There is more to postpartum mental health than Postpartum Depression (PPD) as even though PPD may be the commonest and rates in India range from 10–18%, mothers may also have other disorders. In fact, the first three months after postpartum carry the highest lifetime risk for a psychiatric disorder for any woman. What symptoms should one look out for?
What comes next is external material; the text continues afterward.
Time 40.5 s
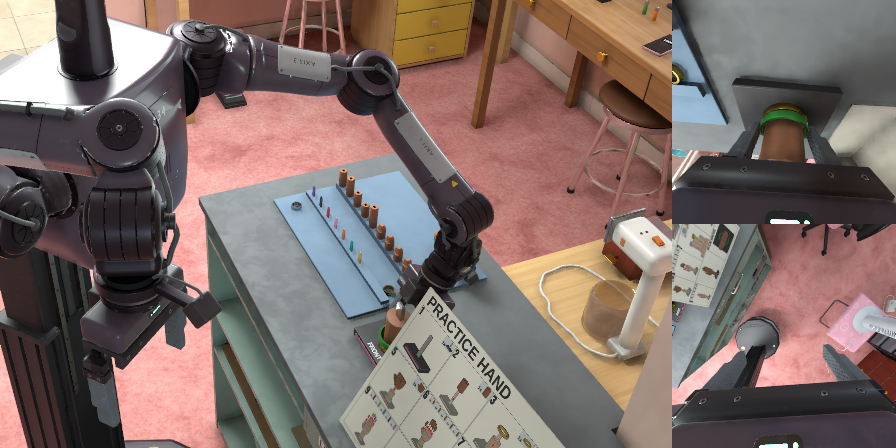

Postpartum anxiety & obsessions
Postpartum anxiety and obsessions affect 10% of women after childbirth and are as common as PPD. Mothers may have excessive worries about their own health or the baby’s health, an inability to relax and feelings of extreme tension. She may also be overprotective and feel very uncomfortable when others look after the baby. Some mothers have obsessions which are repeated doubts that she is unable to control. She may fear being alone with the baby because of unwanted thoughts that she might harm the baby, or she might check again and again to see if the baby is breathing properly.
Postpartum post-traumatic
stress disorder
This usually happens if the mother has had a difficult delivery, has felt unsupported by the labour room staff or felt helpless and powerless during the obstetric procedures. Women with a past history of sexual trauma may have a worsening of anxiety. Panic attacks, flashbacks of the difficult childbirth and nightmares may be some of the symptoms. These may also surface during subsequent pregnancies.
Postpartum depression
The commonest mental health problem after childbirth starts anywhere from a few weeks to a few months after childbirth and often in late pregnancy. The mother feels sad, tired, has poor self-worth, and is not able to enjoy motherhood or bond with the baby.
Self-harm in postpartum
The risk is high in the presence of these factors — if depression is severe, if there has been a suicide attempt in the past, if there is domestic violence or if the mum has psychosis. A mother with psychosis may hear voices asking her to kill herself or she may feel she has a serious illness. In many high-income countries, suicide is now the number one cause of maternal mortality. It is therefore important that PPD is detected early and appropriate treatment is started.
Bipolar disorder
Postpartum bipolar disorder and postpartum psychosis are less common conditions but need immediate treatment and should not be mislabelled as depression. Mothers may have mood swings, irritability, high energy levels, rapid speech, racing thoughts, sleeplessness, and aggression or complete withdrawal and may often neglect the infant. Postpartum psychosis usually starts within the first two months after childbirth.
Bonding disorders
Some mothers may not feel affection for the baby, have poor motivation to breastfeed and may be indifferent to the baby’s needs. Many women with bonding problems report past trauma in their lives and difficulties in relationships with partners or their own parents. It is often difficult for mothers to open up about this due to fear of judgement and an expectation that all mothers should immediately be able to bond with their babies.
(Dr Prabha S Chandra is a senior professor of psychiatry and in-charge of Perinatal Psychiatry Services, NIMHANS, Bengaluru while Dr Ashlesha Bagadia is a consultant perinatal psychiatrist at The Green Oaks Initiative, Annaswamy Mudaliar General Hospital, Bengaluru.)